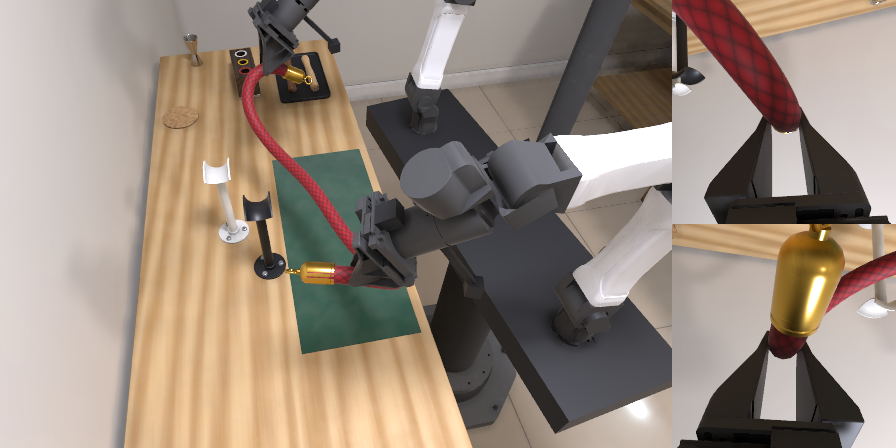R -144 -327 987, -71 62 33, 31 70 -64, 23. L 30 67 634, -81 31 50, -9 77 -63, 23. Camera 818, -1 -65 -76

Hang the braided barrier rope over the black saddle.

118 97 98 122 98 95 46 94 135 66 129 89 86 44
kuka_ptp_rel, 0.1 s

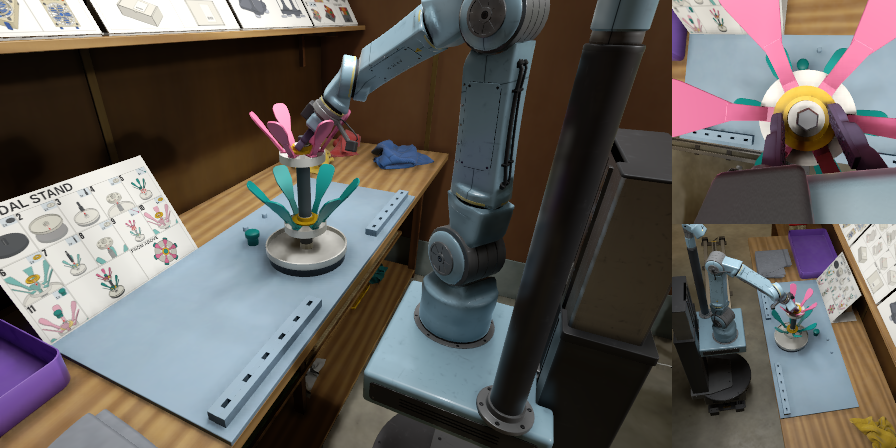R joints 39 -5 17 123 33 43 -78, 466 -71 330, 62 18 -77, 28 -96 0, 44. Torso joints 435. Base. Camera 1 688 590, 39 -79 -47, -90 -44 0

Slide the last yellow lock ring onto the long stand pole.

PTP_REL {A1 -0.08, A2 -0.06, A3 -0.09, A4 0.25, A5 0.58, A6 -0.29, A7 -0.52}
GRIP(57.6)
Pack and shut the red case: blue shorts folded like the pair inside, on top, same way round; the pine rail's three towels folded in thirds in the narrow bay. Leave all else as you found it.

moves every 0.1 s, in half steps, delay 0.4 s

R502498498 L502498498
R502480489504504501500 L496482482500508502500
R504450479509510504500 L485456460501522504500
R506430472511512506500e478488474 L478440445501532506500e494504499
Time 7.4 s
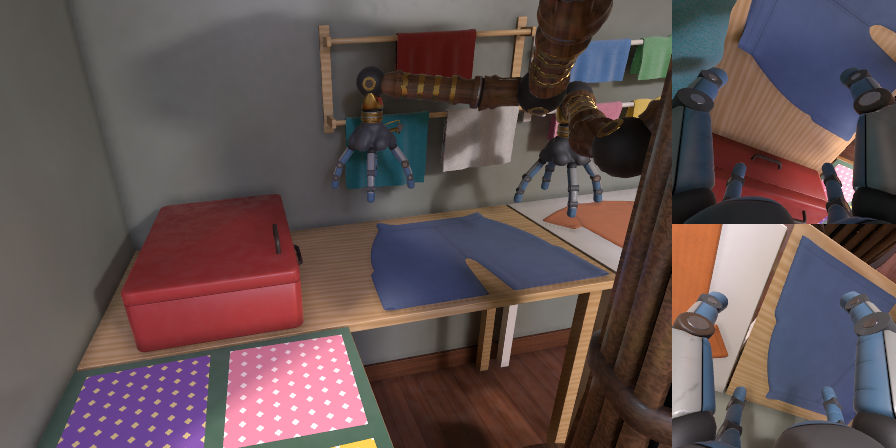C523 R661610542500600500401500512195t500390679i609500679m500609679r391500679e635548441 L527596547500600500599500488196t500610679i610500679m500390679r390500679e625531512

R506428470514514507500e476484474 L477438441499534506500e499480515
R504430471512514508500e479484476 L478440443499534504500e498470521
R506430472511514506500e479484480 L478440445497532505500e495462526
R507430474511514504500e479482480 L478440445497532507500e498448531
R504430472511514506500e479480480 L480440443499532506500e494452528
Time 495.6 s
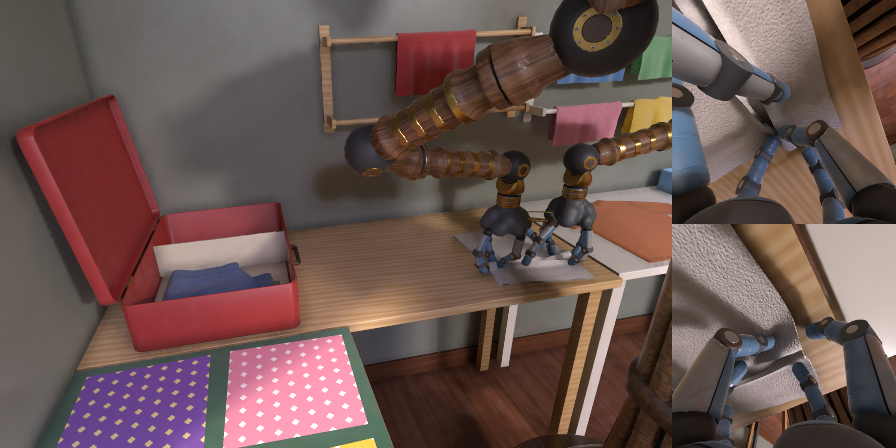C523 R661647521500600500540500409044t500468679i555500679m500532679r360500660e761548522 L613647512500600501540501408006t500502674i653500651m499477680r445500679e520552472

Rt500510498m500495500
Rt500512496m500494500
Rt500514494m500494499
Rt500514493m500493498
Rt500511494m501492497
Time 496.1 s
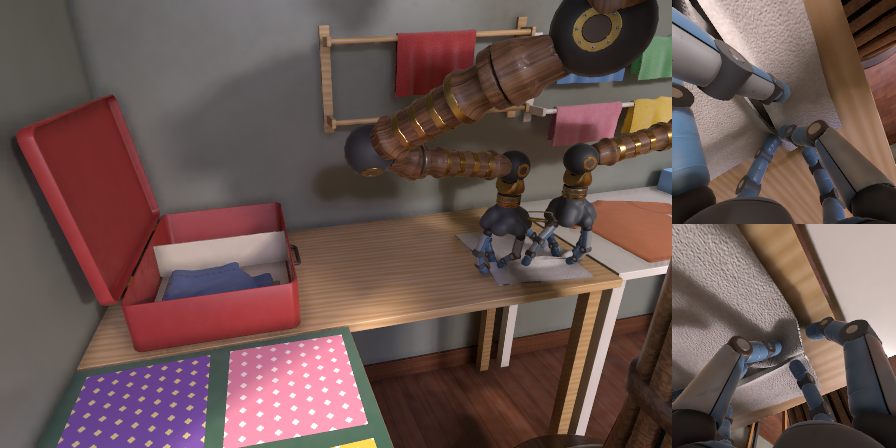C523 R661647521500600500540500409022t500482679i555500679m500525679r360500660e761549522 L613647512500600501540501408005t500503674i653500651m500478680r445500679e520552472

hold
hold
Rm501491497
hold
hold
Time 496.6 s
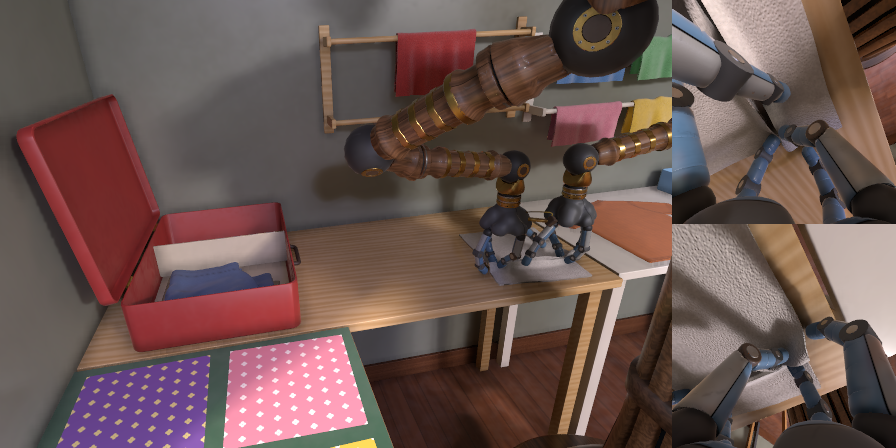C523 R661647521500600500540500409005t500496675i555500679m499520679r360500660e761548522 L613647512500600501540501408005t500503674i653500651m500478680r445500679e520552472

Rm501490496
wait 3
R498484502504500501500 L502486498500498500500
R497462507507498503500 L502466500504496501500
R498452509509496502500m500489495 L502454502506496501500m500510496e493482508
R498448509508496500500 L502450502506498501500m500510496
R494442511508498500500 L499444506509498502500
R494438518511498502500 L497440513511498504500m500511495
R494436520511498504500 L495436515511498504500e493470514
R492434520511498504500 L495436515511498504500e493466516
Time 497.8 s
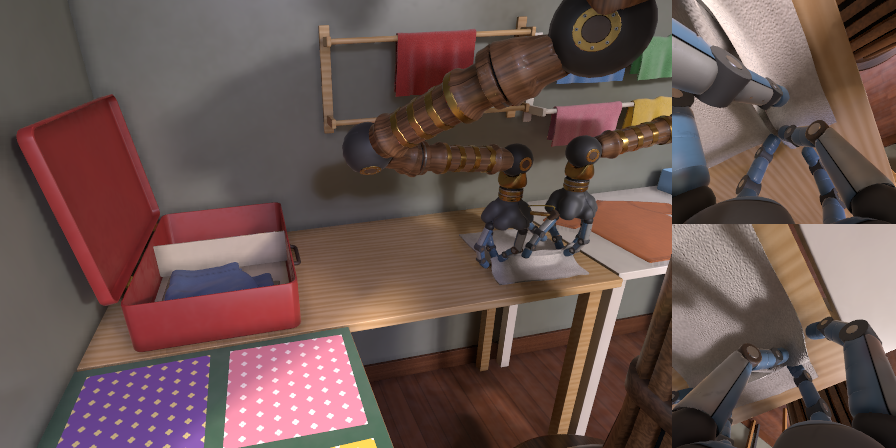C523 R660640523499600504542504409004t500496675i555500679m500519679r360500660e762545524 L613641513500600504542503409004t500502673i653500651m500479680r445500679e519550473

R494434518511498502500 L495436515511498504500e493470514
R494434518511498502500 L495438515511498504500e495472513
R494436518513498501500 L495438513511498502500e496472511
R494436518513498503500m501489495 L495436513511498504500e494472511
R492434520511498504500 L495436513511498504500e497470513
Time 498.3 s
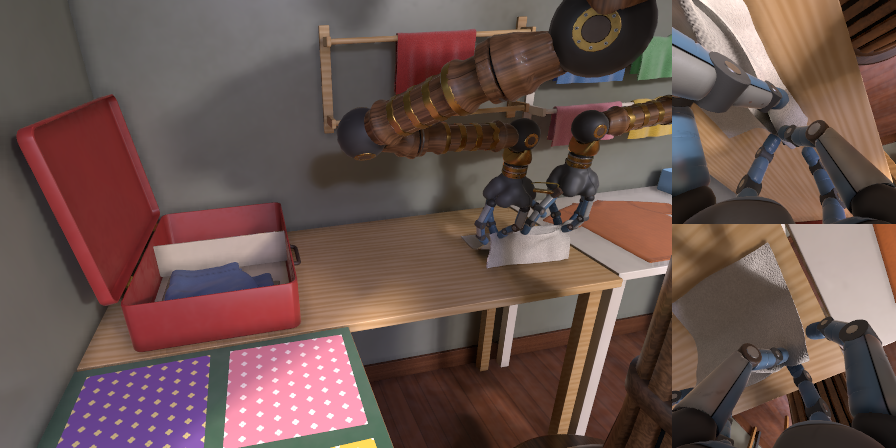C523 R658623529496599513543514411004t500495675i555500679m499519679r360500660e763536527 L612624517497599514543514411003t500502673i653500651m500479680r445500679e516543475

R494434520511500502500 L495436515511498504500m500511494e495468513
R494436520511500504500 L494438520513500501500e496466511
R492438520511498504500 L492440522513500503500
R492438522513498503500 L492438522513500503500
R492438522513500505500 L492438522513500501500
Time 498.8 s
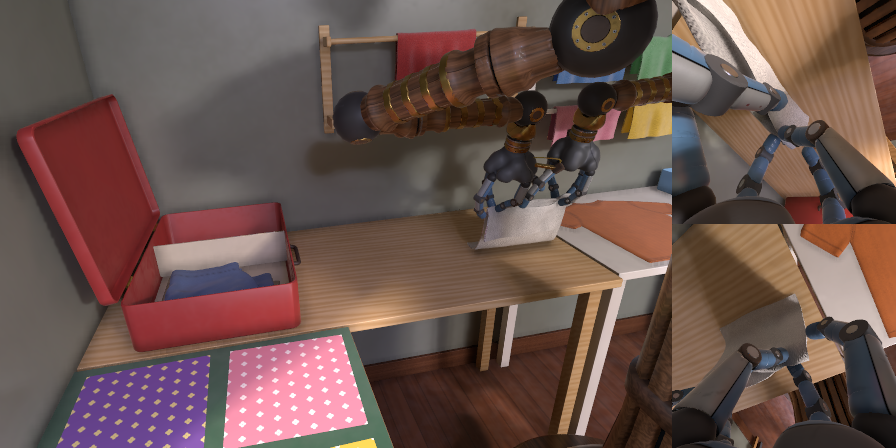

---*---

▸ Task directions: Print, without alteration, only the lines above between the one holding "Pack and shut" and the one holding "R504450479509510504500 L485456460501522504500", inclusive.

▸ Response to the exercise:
Pack and shut the red case: blue shorts folded like the pair inside, on top, same way round; the pine rail's three towels folded in thirds in the narrow bay. Leave all else as you found it.

moves every 0.1 s, in half steps, delay 0.4 s

R502498498 L502498498
R502480489504504501500 L496482482500508502500
R504450479509510504500 L485456460501522504500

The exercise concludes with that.